Wasserhaushalt gerät bei Älteren leicht aus den Fugen
Geriatrie
Während alle Welt zu viel Salz zu sich nimmt, haben Senioren sogar mit Natriummangel zu kämpfen
„Ich habe immer salzarm gekocht, weil ich dachte, das sei so gesund“, klagt die 83-jährige Rentnerin Rita L. „Jetzt hat mein Arzt bei mir aber einen Natriummangel im Blut festgestellt.“Vielleicht, meint sie, hingen sogar ihre rätselhaften Ohnmachtsanfälle damit zusammen. Seitdem nimmt die alte Dame Kochsalztabletten zu sich und trinkt viel natriumreiches Mineralwasser. Kann salzarme Ernährung für Senioren am Ende sogar gefährlich sein? In aller Kürze lautet die Antwort: In der Regel nicht.

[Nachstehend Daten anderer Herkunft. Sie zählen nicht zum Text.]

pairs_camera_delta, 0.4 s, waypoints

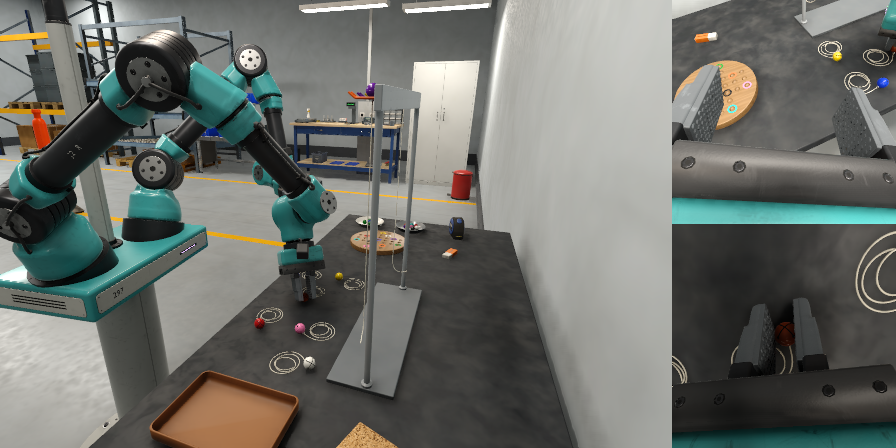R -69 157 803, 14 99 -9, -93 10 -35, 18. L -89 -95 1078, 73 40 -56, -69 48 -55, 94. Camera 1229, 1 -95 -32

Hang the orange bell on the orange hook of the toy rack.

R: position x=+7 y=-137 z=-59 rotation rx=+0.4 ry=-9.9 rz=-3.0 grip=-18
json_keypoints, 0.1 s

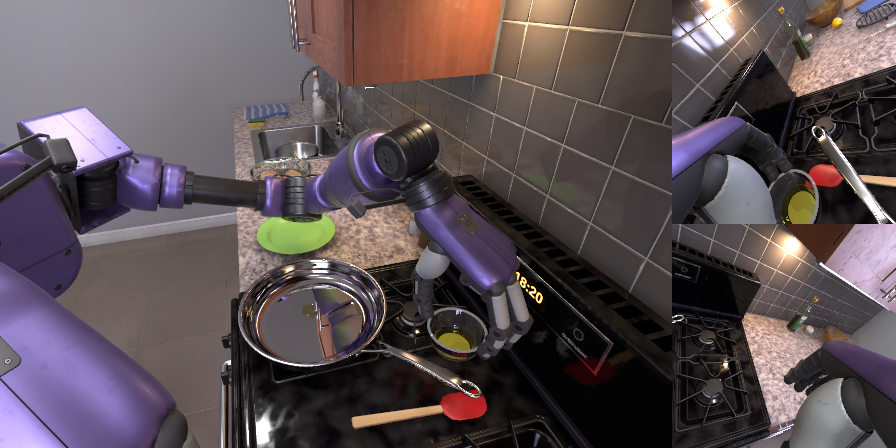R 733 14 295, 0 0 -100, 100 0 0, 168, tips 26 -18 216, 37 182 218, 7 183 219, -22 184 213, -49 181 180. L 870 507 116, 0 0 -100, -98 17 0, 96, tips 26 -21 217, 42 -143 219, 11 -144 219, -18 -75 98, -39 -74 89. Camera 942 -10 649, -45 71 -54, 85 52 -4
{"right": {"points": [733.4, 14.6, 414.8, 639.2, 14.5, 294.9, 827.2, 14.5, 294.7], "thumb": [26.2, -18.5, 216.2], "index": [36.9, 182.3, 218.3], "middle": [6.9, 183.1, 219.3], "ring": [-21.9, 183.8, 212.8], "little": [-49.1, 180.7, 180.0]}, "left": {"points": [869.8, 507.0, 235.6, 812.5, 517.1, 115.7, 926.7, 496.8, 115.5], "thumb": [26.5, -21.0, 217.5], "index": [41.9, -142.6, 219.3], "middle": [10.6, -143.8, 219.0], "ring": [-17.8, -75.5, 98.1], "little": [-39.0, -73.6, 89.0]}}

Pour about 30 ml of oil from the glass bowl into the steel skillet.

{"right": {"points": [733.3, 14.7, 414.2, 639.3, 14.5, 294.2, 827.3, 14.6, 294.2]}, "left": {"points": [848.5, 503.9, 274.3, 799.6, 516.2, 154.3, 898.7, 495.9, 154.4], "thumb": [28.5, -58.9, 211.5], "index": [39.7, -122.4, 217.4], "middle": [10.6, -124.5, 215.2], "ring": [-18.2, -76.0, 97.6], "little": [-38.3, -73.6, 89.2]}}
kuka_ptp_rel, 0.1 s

Bei alten Menschen komme es nicht selten dazu, dass die Konzentration von Natrium im Blut zu niedrig ist, wie Prof. Dr. Rainer Wirth, Lehrstuhlinhaber für Geriatrie
an der Ruhr-Universität Bochum und künftiger Präsident der Deutschen Gesellschaft für Geriatrie, berichtet. Allerdings beruhe das Problem meist nicht darauf, dass der Körper über zu wenig Salz verfügt, sondern dass der Wasserhaushalt durcheinandergeraten ist. „Im extrazellulären Raum sammelt sich zu viel Wasser an“, erklärt der Altersmediziner. Dadurch wird das Natrium im Körper zu stark verdünnt. Das führt häufig zu Müdigkeit, Verwirrung und weiteren neurologischen Symptomen. „Schon bei leichten Formen kann es zu Gangunsicherheiten und Stürzen kommen.“
Hinter dem Phänomen steckt bei alten Menschen oft, dass zu viel des antidiuretischen Hormons (ADH) ausgeschüttet wird. Dadurch scheidet der Körper zu wenig Flüssigkeit aus, sodass der Wasser- und Elektrolythaushalt
aus dem Gleichgewicht gerät. Ursache dieser hormonellen Störung sind häufig Medikamente, etwa Psychopharmaka oder Schmerzmittel, mitunter aber auch Krankheiten und Stress, vor allem nach Operationen. „An sich ist das Syndrom der inadäquaten ADH-Sekretion selten, bei älteren Menschen kommt es aber öfters vor“, berichtet Wirth. Studien zufolge haben sieben bis acht Prozent aller daheim lebenden Senioren zu niedrige NatriumBlutwerte. „Die hormonelle Regulation wird mit dem Alter anfälliger“, erklärt der Experte. Behandelt wird das Syndrom in erster Linie, indem man das auslösende Medikament absetzt: „Man muss dazu die Medikation durchforsten.“Kochsalztabletten
seien in solchen Fällen wirkungslos. Umgekehrt müssten sich Senioren wie Rita L. auch keine Vorwürfe machen, weil sie sich salzarm ernährt haben: Die niedrigen Natrium-Blutwerte lassen sich in den meisten Fällen nicht auf eine geringe Kochsalzaufnahme zurückführen. Abgesehen davon spielt es für die Gesundheit hochbetagter Menschen eine untergeordnete Rolle, wie viel Salz und Cholesterin sie zu sich nehmen, meint Wirth: „In diesem Alter stehen oft ganz andere Probleme im Vordergrund, zum Beispiel, genügend Kalorien zu sich nehmen.“Wer es mag, darf im Alter also sein Frühstücksei nach Lust und Laune salzen – Hauptsache, es schmeckt.